UCLA administrators monitor students’ social media activity
A phone sits on a chair. A recent investigation by the Dallas Morning News uncovered that UCLA has contracted with Detect, formerly known as Social Sentinel, a service that allows universities to monitor social media content. (Christine Kao/Daily Bruin staff)
By Victoria Ke Li and Phoebe Brous
Oct. 9, 2022 10:55 p.m.
UCLA has been using a service to monitor social media posts since 2018 without significant public notice.
The university was one of at least 37 colleges and universities identified in a recent investigation by the Dallas Morning News into the use of Social Sentinel, a service schools can use to monitor students’ public social media accounts for potential threats to campus safety. The company’s conflicting statements about the intent of the service, as well as some schools’ employment of its artificial intelligence technology to surveil student protests, raised concerns from both students and experts.
Other universities who have purchased contracts with Social Sentinel – which was renamed Detect earlier this year after being acquired by another company – include the University of North Carolina at Chapel Hill and the University of Texas at Dallas. Emailed communications from 2016 between UCLA administrators, UCLA staff and UCPD suggest the service may have also been used at UC Davis.
UCLA spokesperson Bill Kisliuk said in an emailed statement that specialized teams are only notified if public posts from UCLA-affiliated accounts contain specific keywords that could indicate a risk of student harm or self-harm, such as those related to campus buildings. Detect flags content based on its library of more than 500,000 keywords or phrases, according to UCLA-specific marketing material obtained by the Dallas Morning News.
“Detect is not used to proactively monitor any social media account,” Kisliuk said in the statement.
Kisliuk added that UCLA has not publicly posted any information about its contract with Detect. This lack of public notice can deter individuals from exercising their right to free expression because they are afraid of being surveilled and the possible unintended consequences, said Courtney Radsch, a postdoctoral research fellow at the UCLA Institute for Technology, Law and Policy.
The service’s marketing and UCLA’s description of its use misrepresent whether it is targeted surveillance, particularly when it comes to determining who is university-affiliated and can be monitored, Radsch said.
“This discrepancy between what’s said publicly and what’s conveyed privately about the individual targeting uses of this technology are deeply disturbing,” Radsch said. “There’s a lack of transparency and a lack of accountability for what these surveillance technologies are being used for.”
Institutions of higher education must balance an individual’s First Amendment rights – including the right to free speech – with monitoring potentially threatening social media posts, said Alex Alben, a lecturer who teaches privacy, data and cybersecurity at the UCLA School of Law.
The Dallas Morning News investigation found that Detect has presented the service as going beyond its publicly stated purpose, further promoting it to administrators at multiple colleges as a tool to moderate and intercept student protests.
Kisliuk added in the emailed statement that Detect has been used in the past, but was not used to track student social media accounts during the February sit-in protest at Murphy Hall, which called for support for marginalized student groups and improved educational accessibility amid the ongoing COVID-19 pandemic.
“There have been instances where monitoring using Social Sentinel resulted in UCLA’s Consultation & Response Team or Behavioral Intervention Team engaging with members of the UCLA community whose posts indicated they posed a risk of harm to themselves or others,” he said in the statement. “The university has then reached out to those individuals to provide resources and support.”
However, the university’s use of Detect still raises concerns among student activists.
Dylan Kupsh, a doctoral student in computer science, said student organizers are often afraid of surveillance.
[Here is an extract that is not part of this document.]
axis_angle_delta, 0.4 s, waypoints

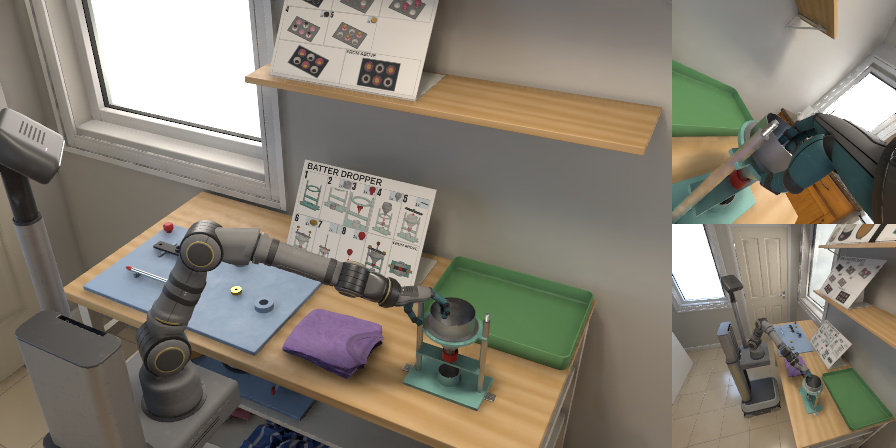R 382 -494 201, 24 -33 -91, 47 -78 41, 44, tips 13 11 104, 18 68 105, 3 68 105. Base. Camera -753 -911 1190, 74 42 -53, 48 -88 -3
Kupsh, a UC Santa Barbara alumnus, helped organize UCSB-based protests after graduate students at UC Santa Cruz went on strike in 2020 to demand higher wages to afford the increased cost of living.
“It’s chilling when the police show up to your stuff, and … a lot of times, the police aren’t there to protect you, but they’re there to actively dissuade protests,” said Kupsh, who is currently an organizer for multiple groups such as Cops Off Campus. “They make people feel really uncomfortable.”
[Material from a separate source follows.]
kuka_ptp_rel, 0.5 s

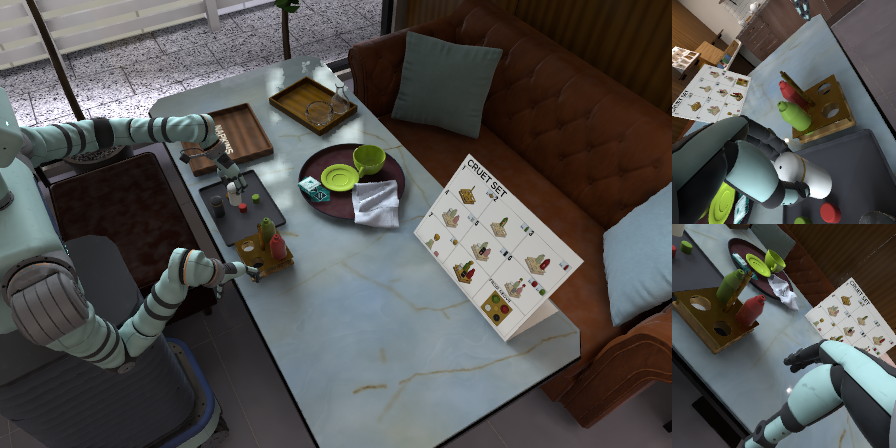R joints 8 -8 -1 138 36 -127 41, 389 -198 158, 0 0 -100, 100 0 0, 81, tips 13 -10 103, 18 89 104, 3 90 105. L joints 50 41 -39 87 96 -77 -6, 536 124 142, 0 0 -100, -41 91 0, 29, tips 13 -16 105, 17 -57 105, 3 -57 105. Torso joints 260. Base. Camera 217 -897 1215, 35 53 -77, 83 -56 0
There is a limit to how much transparency the university can provide about monitoring without compromising ongoing investigations, Alben said.
But without additional clarification from UCLA, the use of Detect raises concerns about whether the data it’s collecting is useful or safeguarded, Radsch said.
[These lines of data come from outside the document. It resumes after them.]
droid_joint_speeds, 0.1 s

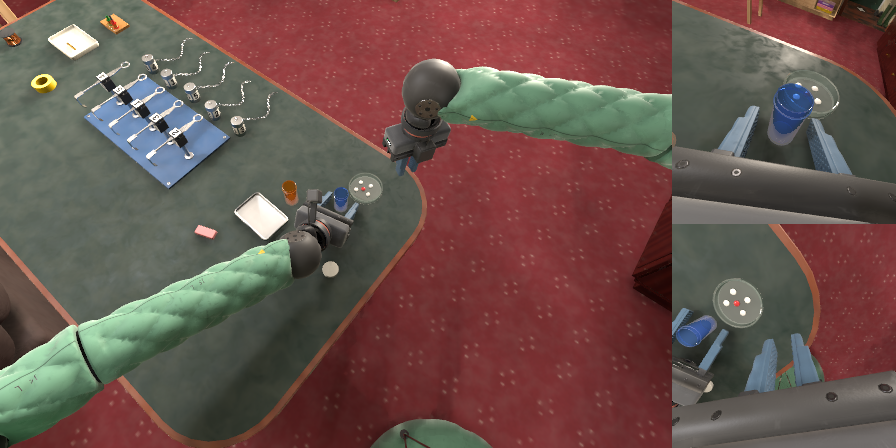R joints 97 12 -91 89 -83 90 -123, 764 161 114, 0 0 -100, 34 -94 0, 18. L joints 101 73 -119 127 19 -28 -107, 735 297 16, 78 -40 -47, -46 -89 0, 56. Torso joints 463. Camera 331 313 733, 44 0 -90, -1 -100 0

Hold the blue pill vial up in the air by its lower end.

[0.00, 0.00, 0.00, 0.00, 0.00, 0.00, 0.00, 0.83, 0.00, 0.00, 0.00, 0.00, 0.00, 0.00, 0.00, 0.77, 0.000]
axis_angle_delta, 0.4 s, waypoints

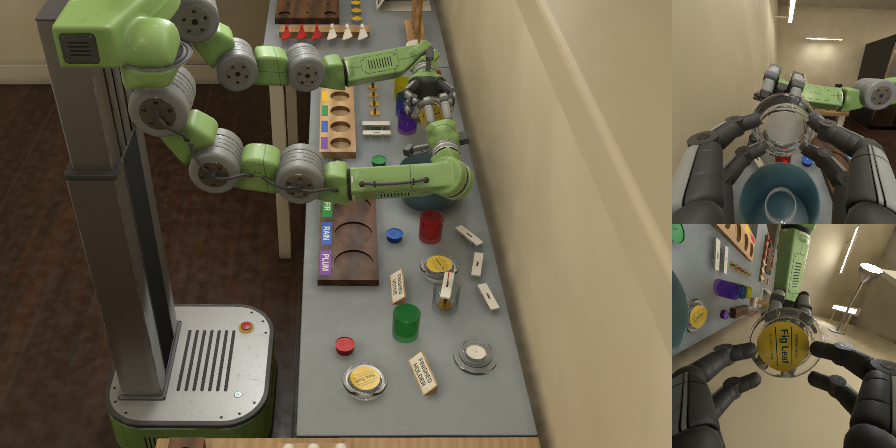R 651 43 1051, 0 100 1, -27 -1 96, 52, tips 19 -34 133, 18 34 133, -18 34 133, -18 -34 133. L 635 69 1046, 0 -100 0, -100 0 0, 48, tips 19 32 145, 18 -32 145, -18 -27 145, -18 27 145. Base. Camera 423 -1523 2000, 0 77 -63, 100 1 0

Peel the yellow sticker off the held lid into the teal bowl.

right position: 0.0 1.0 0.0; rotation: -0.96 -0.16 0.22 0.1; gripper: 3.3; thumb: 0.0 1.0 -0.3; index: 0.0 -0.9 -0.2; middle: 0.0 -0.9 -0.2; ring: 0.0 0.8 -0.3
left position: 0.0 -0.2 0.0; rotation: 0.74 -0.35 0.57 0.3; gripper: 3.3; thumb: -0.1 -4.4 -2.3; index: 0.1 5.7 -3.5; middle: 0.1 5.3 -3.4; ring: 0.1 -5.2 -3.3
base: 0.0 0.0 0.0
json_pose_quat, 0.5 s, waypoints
After the campus shooting threats made by a former lecturer in January via email, the university should assess where the greatest number of threats are coming from and whether that includes social media, she added.
“We have to see government institutions – including universities – also adopt transparency and access to data for researchers so that we can understand the utility of these types of tools,” Radsch said.
The university’s contract with Detect is set to expire in June 2023, Kisliuk said, adding that a further review of the service’s value will determine if it will be renewed.
Kupsh said the current state of surveillance could further endanger marginalized organizers, including undocumented students, international students and students of color.
“They (students) are developing their ways of thinking about things and figuring out what they believe,” Radsch said. “They need to be doing that without the specter of constant surveillance and monitoring hanging over them and wondering: If they express themselves, how is that going to be potentially used against them?”